Man-Made DNA Manipulation and Organisms
Aajonus discussed several cases in which he believed DNA had been artificially spliced or genetically modified to produce organisms that do not occur in nature. The most detailed case involved AIDS. He described the work of a neurologist, Dr. Strecker, who was hired by an insurance company to evaluate the relationship between illness and AIDS in a company with 60 percent homosexual employees. Strecker fractionated the AIDS virus using an enzyme that normally separates a virus into five parts. Instead, the AIDS virus split in two every time, across one thousand attempts. The only way a virus fractionates into two parts rather than five, Aajonus stated, is if it has been spliced together by human engineering. Strecker took the two opposite sides, fused them together, and found that he had the lymphonomic virus of a sheep fused with the leukemic virus of a bovine. He generated 15 possible name combinations for this disease and went to UCLA, where the very first name he had chosen appeared in the computer files. AIDS had been created there in 1961 and 1962 to produce cancer in laboratory animals for cancer research. The research was given to the War Department as a possible biological warfare agent.
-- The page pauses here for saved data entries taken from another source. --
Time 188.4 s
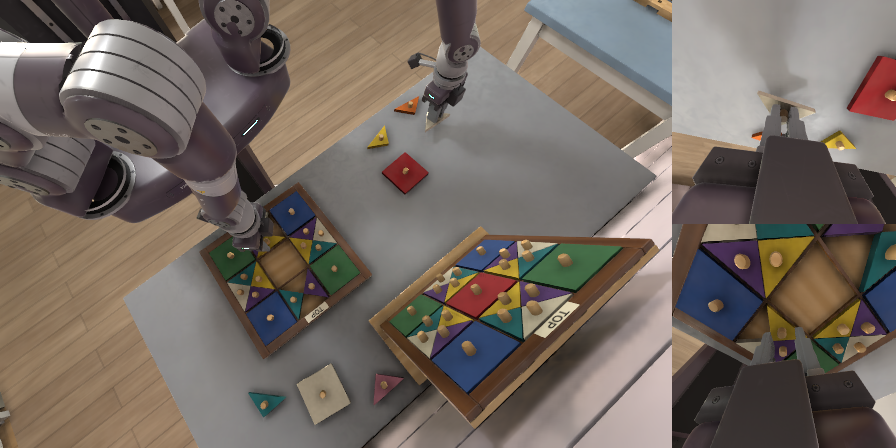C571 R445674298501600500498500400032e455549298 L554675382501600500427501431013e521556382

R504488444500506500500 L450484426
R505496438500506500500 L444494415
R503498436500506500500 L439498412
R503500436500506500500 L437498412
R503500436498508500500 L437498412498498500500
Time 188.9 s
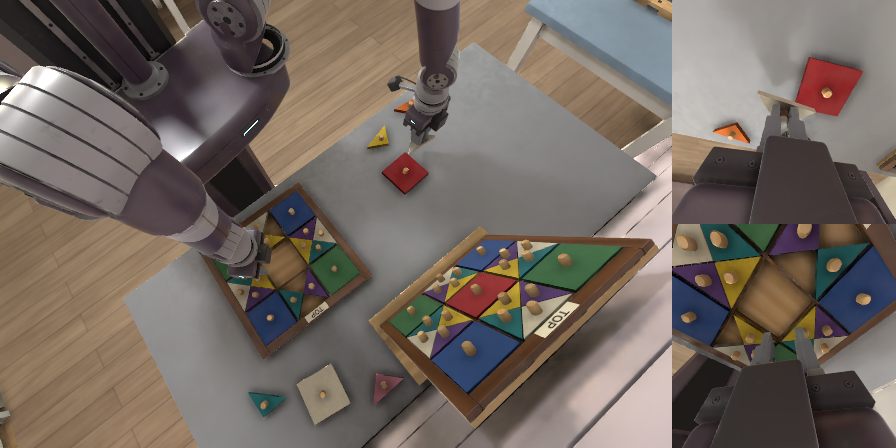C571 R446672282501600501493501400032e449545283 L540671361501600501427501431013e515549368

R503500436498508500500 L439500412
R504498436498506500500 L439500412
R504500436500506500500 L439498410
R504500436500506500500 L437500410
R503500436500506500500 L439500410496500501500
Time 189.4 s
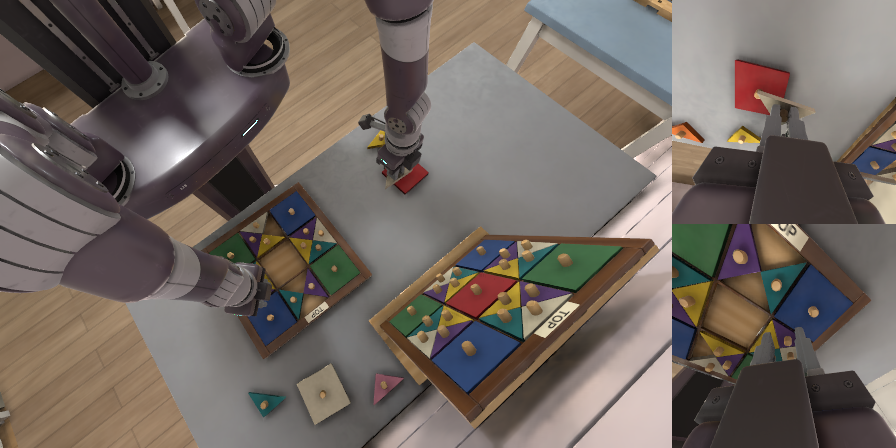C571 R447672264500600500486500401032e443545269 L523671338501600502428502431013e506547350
He described a similar finding with E. coli O157:H7. When he obtained a sample from a university in northern California, which had obtained it from the CDC and FDA, he applied the standard fractionating enzyme that separates any natural bacteria into five parts. The O157:H7 split in two, indicating it was man-made and genetically spliced. He stated he had never been able to find O157:H7 in a factory farm or in 40 samples from spinach fields that were said to be contaminated with it. The only sample he could investigate came from institutional sources, not nature.
Both examples illustrate his broader argument that the dangerous DNA manipulations are not natural microbial activity but human engineering, and that the organisms produced by that engineering behave in ways that natural organisms do not, including fractionating abnormally when subjected to enzymatic testing.
DNA Testing as Industry Tool
He also raised the question of DNA testing in a research context. Discussing a study that used DNA testing to claim that drug-resistant Staphylococcus aureus in meat came from food animals, he asked who funded the research, why it was funded, and who stood to profit. His point was not that DNA testing is inherently invalid but that the expensive technology required for DNA research, which costs approximately two million dollars per month to maintain an idle laboratory and up to two million dollars per day when research is being conducted, is accessible only to large corporations with financial interests in the outcomes. Therefore, the conclusions of DNA-based research must always be evaluated in light of who funded the work and what they stood to gain.